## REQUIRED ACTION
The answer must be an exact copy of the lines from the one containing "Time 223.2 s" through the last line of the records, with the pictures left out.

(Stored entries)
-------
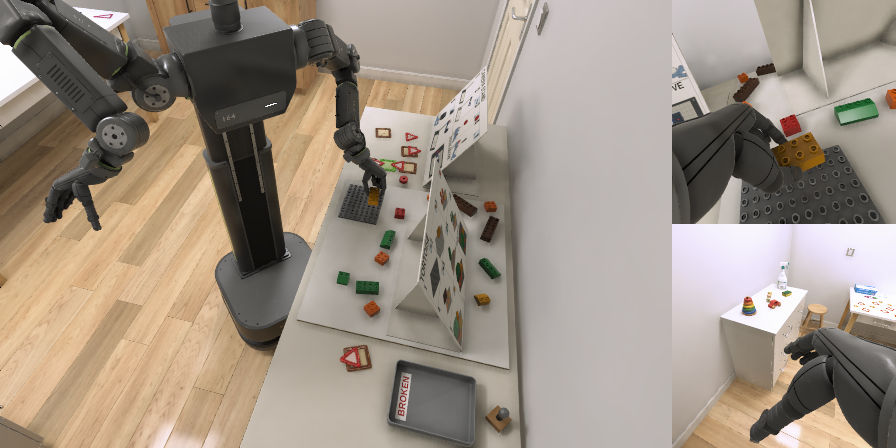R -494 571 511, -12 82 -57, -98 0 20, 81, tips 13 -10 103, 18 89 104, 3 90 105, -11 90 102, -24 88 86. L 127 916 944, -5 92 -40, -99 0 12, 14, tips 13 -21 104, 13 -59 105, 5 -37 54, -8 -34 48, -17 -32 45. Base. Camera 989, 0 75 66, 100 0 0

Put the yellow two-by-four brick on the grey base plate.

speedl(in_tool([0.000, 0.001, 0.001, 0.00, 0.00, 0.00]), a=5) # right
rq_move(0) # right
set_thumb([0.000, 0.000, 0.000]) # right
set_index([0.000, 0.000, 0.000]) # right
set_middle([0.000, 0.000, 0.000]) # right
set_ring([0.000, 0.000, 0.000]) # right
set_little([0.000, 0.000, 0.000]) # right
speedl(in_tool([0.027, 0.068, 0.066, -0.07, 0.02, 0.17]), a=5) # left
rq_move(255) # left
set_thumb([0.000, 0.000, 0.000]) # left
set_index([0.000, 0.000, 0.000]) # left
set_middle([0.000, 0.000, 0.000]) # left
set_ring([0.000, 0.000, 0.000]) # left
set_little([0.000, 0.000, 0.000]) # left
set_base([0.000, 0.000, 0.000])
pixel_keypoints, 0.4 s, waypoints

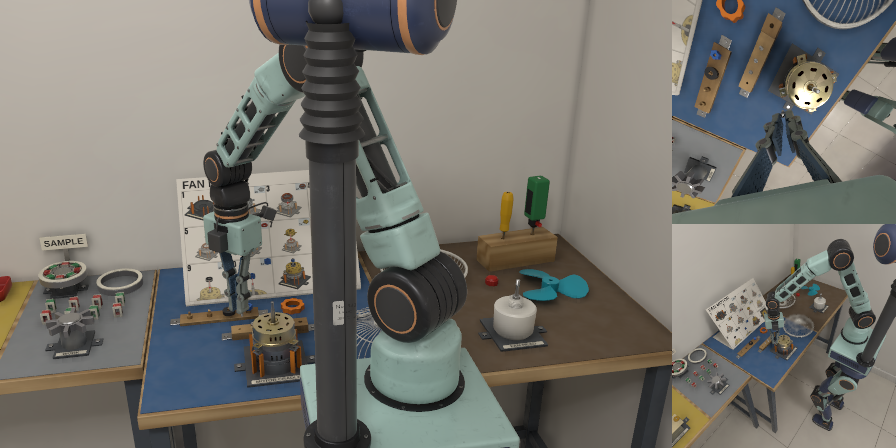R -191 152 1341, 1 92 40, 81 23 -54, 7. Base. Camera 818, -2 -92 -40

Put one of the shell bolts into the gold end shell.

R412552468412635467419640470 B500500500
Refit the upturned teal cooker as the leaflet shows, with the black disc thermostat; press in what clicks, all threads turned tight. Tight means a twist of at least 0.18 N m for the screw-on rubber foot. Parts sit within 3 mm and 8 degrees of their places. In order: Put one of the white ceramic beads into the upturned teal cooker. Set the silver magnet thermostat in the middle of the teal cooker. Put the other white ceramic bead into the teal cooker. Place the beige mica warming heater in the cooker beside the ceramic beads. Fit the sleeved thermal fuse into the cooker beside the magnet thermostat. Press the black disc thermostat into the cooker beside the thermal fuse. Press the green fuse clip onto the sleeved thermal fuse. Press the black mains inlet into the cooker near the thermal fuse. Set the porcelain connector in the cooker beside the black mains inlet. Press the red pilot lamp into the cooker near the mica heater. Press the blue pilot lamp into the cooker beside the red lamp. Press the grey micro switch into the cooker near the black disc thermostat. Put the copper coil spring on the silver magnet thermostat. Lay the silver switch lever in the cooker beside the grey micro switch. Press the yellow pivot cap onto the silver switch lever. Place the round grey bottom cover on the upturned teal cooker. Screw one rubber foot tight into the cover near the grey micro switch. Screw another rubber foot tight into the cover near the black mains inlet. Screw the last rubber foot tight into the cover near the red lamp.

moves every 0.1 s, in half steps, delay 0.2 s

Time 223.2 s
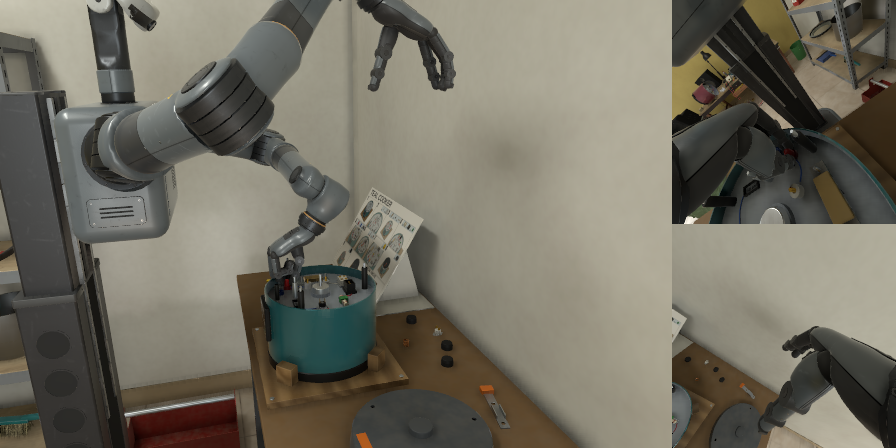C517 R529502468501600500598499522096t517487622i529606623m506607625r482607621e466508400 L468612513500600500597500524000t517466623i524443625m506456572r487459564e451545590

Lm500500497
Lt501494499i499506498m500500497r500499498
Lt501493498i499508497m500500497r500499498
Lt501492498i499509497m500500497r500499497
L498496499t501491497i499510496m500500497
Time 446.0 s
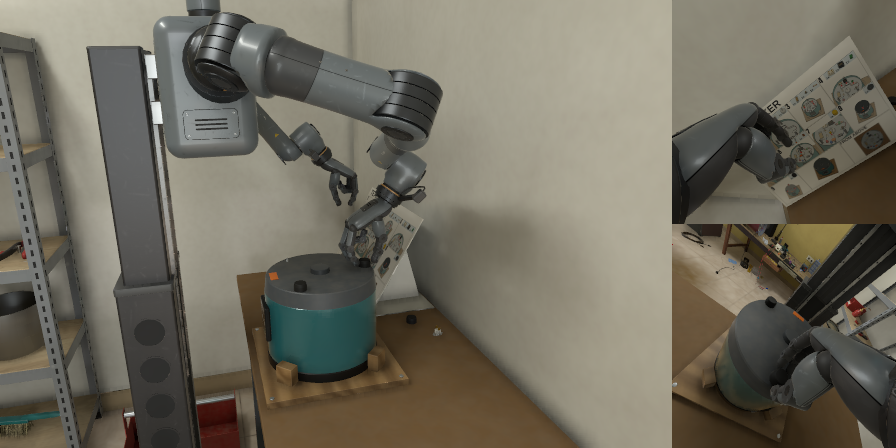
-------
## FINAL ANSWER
Time 223.2 s
C517 R529502468501600500598499522096t517487622i529606623m506607625r482607621e466508400 L468612513500600500597500524000t517466623i524443625m506456572r487459564e451545590

Lm500500497
Lt501494499i499506498m500500497r500499498
Lt501493498i499508497m500500497r500499498
Lt501492498i499509497m500500497r500499497
L498496499t501491497i499510496m500500497
Time 446.0 s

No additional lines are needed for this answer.